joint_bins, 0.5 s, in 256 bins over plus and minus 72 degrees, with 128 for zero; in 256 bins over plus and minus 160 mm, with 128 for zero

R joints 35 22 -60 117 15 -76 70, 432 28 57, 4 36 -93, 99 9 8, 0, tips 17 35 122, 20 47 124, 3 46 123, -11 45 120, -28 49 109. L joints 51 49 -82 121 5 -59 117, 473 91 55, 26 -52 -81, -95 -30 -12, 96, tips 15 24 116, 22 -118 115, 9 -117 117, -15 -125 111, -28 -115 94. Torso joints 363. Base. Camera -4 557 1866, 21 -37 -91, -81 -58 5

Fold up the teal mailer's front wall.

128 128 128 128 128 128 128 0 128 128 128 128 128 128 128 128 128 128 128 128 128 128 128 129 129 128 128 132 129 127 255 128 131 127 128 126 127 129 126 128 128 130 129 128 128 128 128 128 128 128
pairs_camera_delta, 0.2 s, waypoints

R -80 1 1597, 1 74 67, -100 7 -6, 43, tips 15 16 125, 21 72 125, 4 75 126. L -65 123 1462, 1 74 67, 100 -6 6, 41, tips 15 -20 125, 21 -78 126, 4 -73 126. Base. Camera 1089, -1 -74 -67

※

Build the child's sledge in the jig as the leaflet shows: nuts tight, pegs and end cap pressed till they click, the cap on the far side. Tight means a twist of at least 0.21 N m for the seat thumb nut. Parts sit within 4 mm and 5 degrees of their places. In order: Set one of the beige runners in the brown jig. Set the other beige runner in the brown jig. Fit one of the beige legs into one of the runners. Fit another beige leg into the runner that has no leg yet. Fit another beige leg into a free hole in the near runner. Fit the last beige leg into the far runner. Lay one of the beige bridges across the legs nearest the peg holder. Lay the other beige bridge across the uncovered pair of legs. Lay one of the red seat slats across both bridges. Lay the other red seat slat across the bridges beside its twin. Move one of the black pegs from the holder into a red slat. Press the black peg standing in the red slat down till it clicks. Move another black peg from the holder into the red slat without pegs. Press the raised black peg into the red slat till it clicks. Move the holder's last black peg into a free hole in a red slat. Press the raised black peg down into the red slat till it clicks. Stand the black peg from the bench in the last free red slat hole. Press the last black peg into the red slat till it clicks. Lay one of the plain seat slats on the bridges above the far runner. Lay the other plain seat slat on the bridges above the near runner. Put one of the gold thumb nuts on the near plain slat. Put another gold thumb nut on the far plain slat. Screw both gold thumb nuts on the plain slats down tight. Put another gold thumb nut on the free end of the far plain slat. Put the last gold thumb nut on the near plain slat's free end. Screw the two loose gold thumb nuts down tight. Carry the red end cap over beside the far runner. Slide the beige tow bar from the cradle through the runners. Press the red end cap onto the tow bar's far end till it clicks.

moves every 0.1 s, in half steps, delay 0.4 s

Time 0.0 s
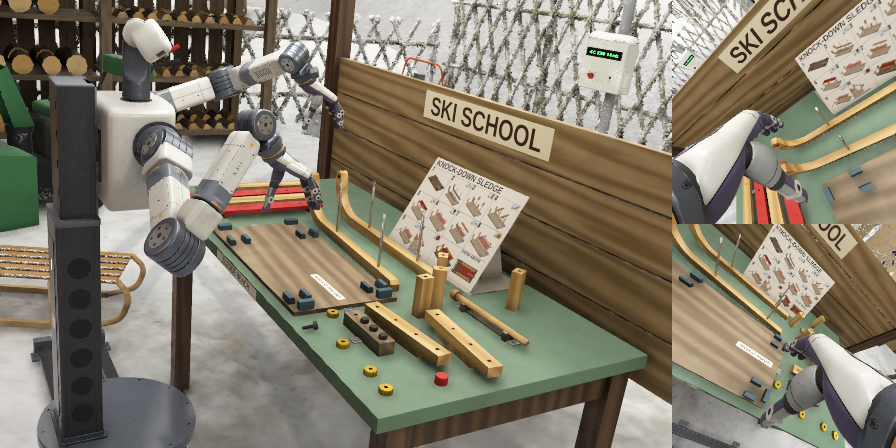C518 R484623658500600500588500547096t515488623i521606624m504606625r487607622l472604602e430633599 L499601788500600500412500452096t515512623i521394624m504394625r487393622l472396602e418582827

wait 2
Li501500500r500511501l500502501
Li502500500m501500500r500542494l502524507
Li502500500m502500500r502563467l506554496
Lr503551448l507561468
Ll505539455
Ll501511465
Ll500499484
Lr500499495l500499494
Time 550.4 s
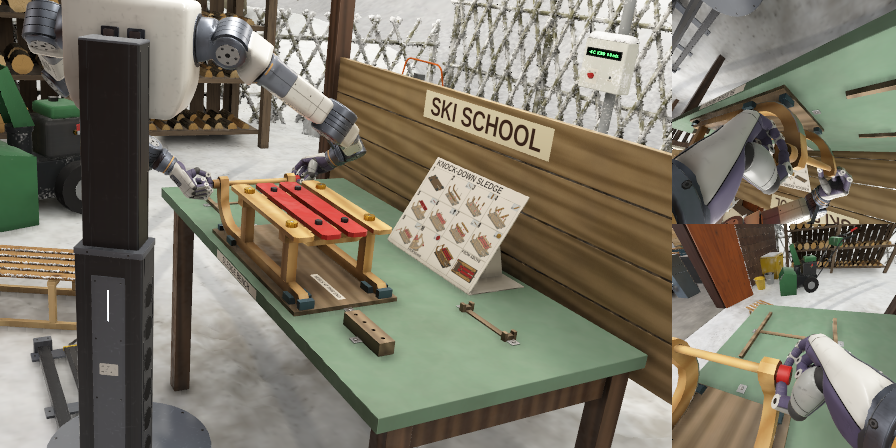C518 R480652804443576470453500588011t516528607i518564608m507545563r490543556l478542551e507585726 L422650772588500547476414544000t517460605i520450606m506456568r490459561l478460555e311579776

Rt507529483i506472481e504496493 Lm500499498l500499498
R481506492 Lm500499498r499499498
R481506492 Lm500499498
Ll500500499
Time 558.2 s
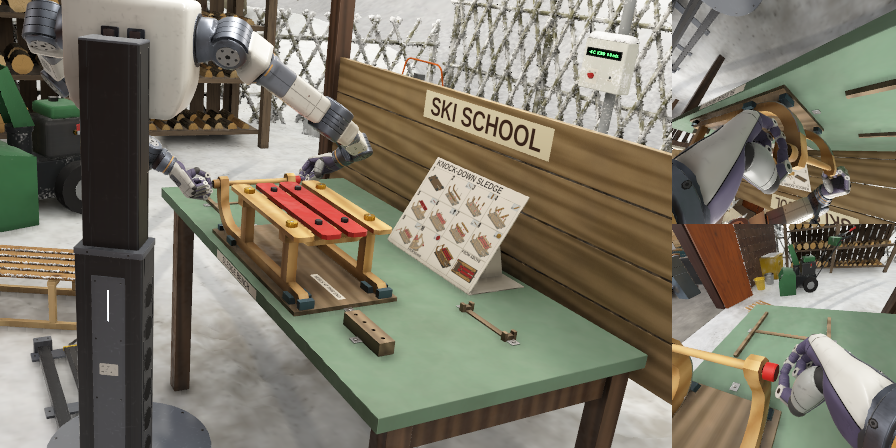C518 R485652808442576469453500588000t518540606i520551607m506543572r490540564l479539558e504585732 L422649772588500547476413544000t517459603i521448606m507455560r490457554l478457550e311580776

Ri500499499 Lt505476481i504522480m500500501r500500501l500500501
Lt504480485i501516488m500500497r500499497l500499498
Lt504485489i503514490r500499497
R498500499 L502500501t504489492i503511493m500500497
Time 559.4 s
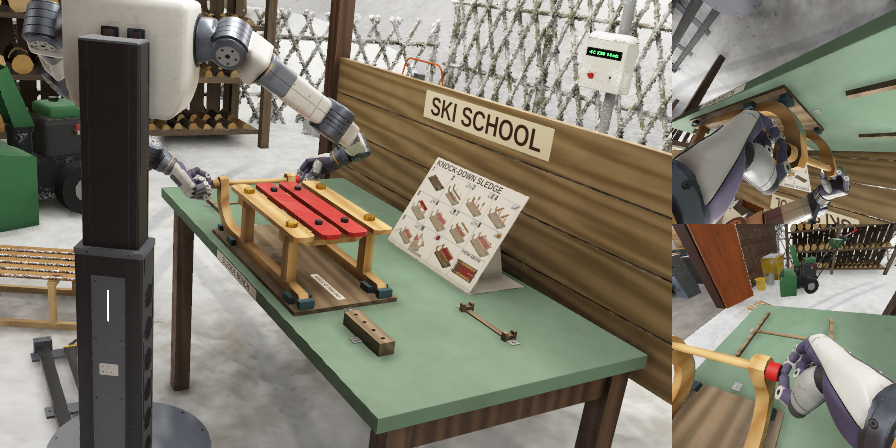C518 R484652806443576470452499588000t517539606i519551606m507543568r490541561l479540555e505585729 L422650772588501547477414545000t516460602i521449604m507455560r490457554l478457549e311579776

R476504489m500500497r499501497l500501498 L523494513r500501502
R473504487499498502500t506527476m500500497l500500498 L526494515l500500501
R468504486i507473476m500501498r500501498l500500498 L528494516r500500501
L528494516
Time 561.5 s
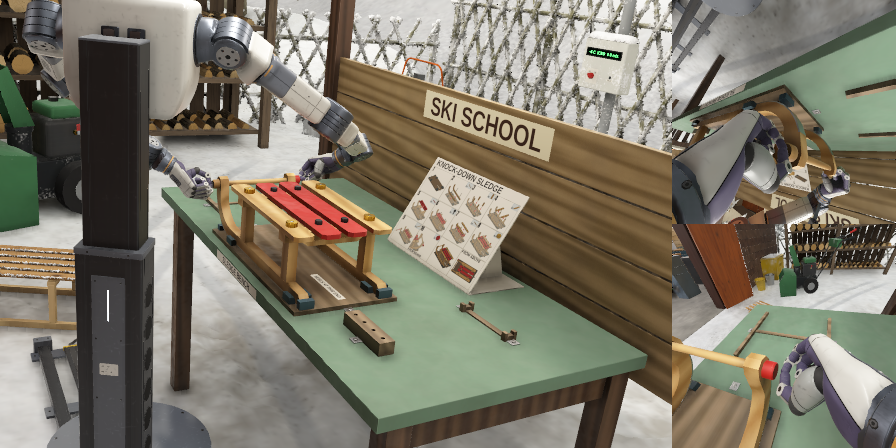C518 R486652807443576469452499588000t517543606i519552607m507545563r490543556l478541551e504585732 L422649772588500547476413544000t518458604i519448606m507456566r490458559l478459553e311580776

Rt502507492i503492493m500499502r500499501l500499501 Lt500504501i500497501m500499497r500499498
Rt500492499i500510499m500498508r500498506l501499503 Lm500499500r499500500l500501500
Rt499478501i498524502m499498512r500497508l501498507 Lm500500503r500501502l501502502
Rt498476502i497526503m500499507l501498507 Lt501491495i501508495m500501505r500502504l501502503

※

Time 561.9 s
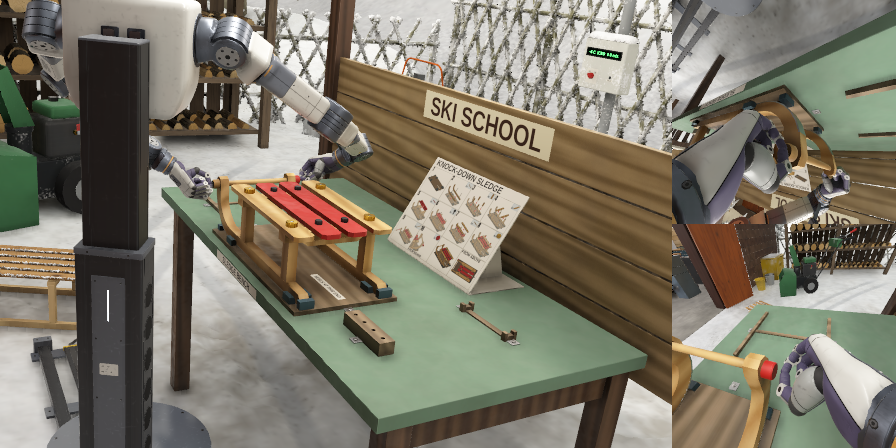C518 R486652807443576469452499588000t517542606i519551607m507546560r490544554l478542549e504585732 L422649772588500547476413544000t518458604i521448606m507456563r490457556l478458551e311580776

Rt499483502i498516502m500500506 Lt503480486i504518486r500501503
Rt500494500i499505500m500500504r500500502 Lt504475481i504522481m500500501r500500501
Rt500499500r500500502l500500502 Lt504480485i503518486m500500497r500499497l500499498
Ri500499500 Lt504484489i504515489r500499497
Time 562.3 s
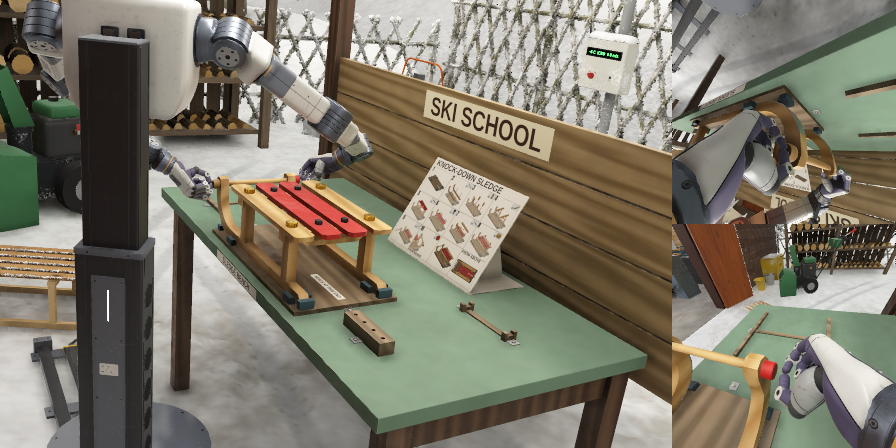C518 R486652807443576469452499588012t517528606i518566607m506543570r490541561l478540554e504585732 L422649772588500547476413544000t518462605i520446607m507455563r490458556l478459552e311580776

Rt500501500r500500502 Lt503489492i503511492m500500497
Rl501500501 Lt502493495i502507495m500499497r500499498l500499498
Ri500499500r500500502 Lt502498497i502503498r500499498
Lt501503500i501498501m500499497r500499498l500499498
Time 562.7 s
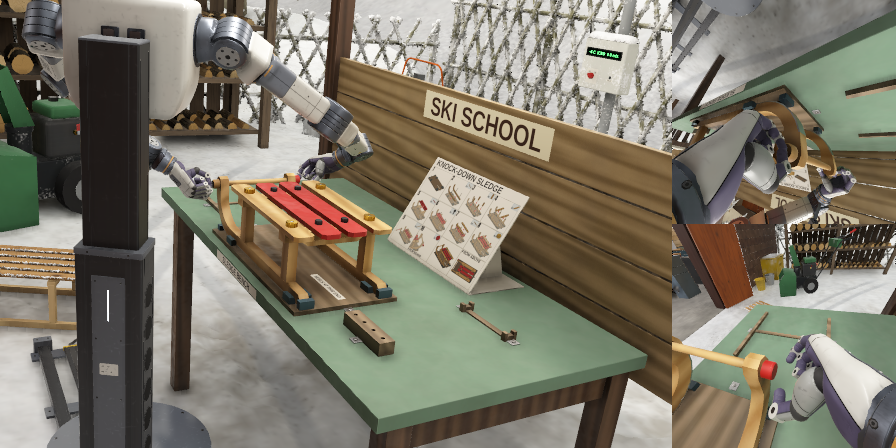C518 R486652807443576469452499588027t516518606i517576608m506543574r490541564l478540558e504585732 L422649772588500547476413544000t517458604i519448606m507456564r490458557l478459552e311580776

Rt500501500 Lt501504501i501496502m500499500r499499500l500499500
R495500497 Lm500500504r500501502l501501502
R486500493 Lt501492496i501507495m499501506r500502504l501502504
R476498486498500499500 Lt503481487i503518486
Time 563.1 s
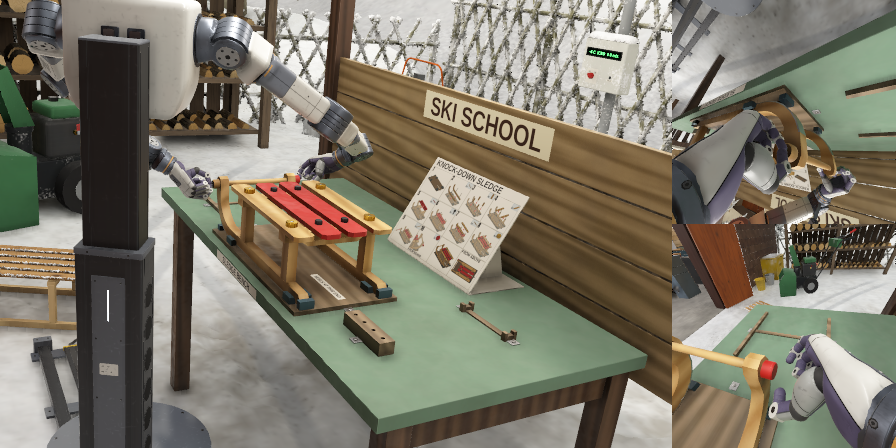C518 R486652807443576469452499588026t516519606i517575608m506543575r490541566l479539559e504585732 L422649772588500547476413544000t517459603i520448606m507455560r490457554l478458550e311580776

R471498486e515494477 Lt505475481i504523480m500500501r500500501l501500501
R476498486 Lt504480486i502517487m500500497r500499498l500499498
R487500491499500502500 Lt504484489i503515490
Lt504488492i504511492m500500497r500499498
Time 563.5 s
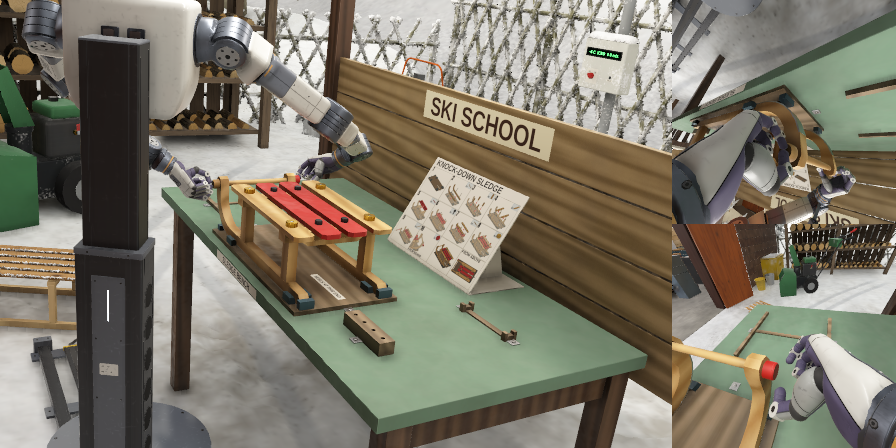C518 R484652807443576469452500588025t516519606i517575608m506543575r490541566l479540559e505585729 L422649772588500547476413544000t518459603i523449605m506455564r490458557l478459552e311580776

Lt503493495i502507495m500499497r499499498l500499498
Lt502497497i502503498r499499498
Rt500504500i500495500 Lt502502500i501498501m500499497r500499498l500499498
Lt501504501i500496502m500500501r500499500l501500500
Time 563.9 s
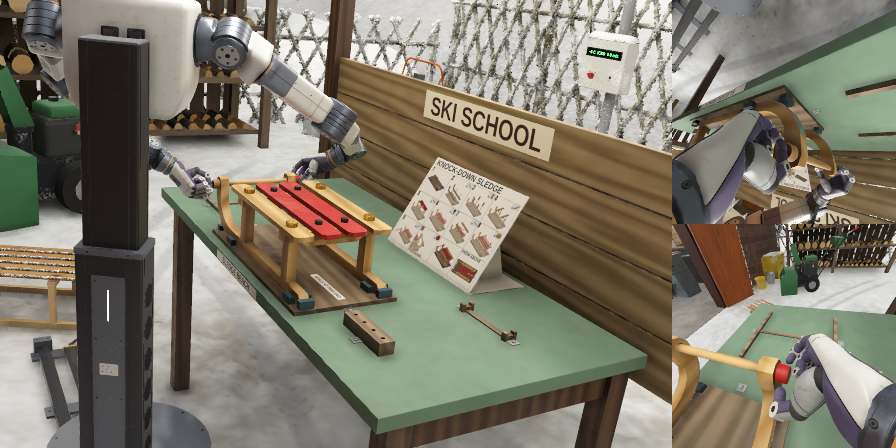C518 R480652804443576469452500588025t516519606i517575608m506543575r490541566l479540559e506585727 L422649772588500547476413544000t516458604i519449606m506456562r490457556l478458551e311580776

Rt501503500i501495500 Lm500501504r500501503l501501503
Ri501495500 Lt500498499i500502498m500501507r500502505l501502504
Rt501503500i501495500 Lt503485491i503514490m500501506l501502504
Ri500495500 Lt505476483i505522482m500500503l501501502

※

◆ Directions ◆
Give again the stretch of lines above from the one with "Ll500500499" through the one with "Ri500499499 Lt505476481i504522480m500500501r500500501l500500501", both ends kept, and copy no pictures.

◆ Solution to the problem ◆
Ll500500499
Time 558.2 s
C518 R485652808442576469453500588000t518540606i520551607m506543572r490540564l479539558e504585732 L422649772588500547476413544000t517459603i521448606m507455560r490457554l478457550e311580776

Ri500499499 Lt505476481i504522480m500500501r500500501l500500501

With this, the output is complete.